Worth starting a build, but not waiting to finish?
Posted by gnshagghkkapphribbit@reddit | buildapc | View on Reddit | 9 comments
Tldr; should I buy some parts now, some later?
I currently have a decent laptop for gaming and editing (didn't have the space for a tower at the time) and it still runs fine, but within a year or two I think it'll start showing it's age, and I'm now in a position to have a full pc again.
Going through this sub suggests that it's not a great time to build, particularly RAM and GPU prices, and my range would be £1500ish for a PC that can play games like Siege well and decent editing when needed. Is it worth buying some parts now and waiting to see if the prices calm down (within that 2ish year mark)?
For storage, I can take the two 2tb NVME's from my laptop. Periphrals I have already. So is it worth buyings things like:
- Case
- Fans/Coolers
- PSU
- Mobo potentially?
Or should I just see it out and worry about it in a year or two?
Thanks in advance
Loserweebs@reddit
Not worth it tbh. I just cobble together a build for $250 by buying one part at a time. Both of ram stick DOA and I miss out on getting refund/return the stick at the time. So unless you fell in love with a case hard, and you absolutely sure that they won't restock, then maybe bought it and keep it in the original box to prevent the glass broke. Otherwise don't bother, keep gaming on the laptop
9okm@reddit
No, you should never do this. Save and buy all at once.
Various-Jellyfish132@reddit
Nah just stick your cash in an ISA. Whatever you buy today can be bought for 50-70% of the price ein 2 years, no point it sitting on a shelf deprecating whne the case could be sitting in a tracker fund appreciating.
Tbh, you already have the drives, GPUs will not be getting cheaper any time soon, Intel has some great value CPUs atm and £1500 is a decent budget. I'd just build now
Ram is expensive, but £200-250 will get you 32gb ddr5 which is plenty for now, and only about £100-150 more than 12 months ago. Compared to your full budget, that's only 10% more.
gnshagghkkapphribbit@reddit (OP)
I think I missed a key piece of information sorry - I don’t have £1500 in cash right now, but between now and when my laptop is likely to show its age I would have saved that or more. Of the things I listed too, case/coolers are the things I would expect to change the least in price and not be overly expensive (but could be wrong!)

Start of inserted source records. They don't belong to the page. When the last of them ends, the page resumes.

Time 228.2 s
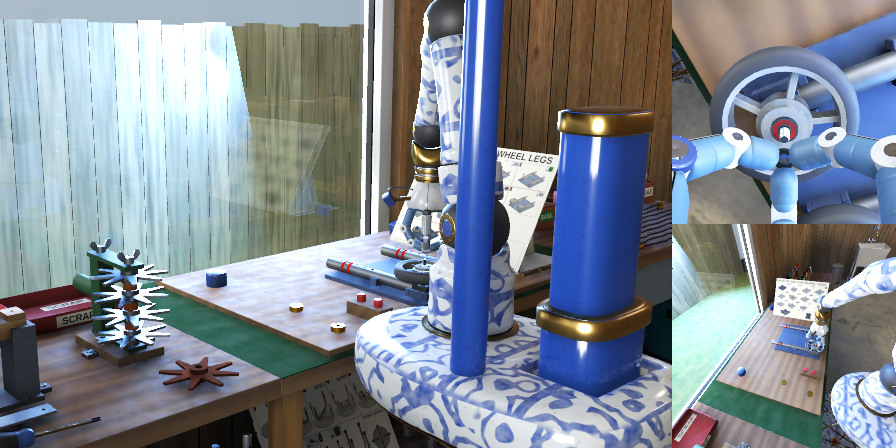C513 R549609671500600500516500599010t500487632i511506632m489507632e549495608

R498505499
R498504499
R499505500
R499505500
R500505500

Various-Jellyfish132@reddit
Yeah, in that case definitely wait. Worth investing in good peripherals that you can use with your laptop if you don't already have them. A ddcent monitor, keyboard and mouse will last you a decade, improve your laptop experience and can be carried over when you get a desktop.
Another option is to build a budget system and upgrade. AM4 bundle for £100-150, rtx 3070 for £200, psu/case etc for £100. Will be a decent system and the bits can be sold on for pretty much what you paid as you slowly upgrade bit by bit
gnshagghkkapphribbit@reddit (OP)
I have the peripherals already so covered that! Had considered building a budget but my laptop is still able to play majority of games on mid-high spec so I don’t think I’d end up using it that much.
If the laptop dies prematurely I’d do what you’re suggesting and get a budget build.
Appreciate the help!
thebenson@reddit
Just wait until you need/want to do the full build and do it then.
What if you buy some parts now, wait a year, and find that things have gotten worse and you can't afford to finish the build?
You can't return the parts. And now they're used, a year old, and worth significantly less than when you bought them.
hamfinity@reddit
It's never worth buying less than a fully functional PC because you have no way of testing if each part works.
So if you do complete it after 1-2 years of waiting and find out one of your original parts was dead on arrival, you already lost out on easy returns to the retailer and years of warranty.
gnshagghkkapphribbit@reddit (OP)
instantly saw the typo in the title after posting rip - Worth starting a build, but waiting to finish?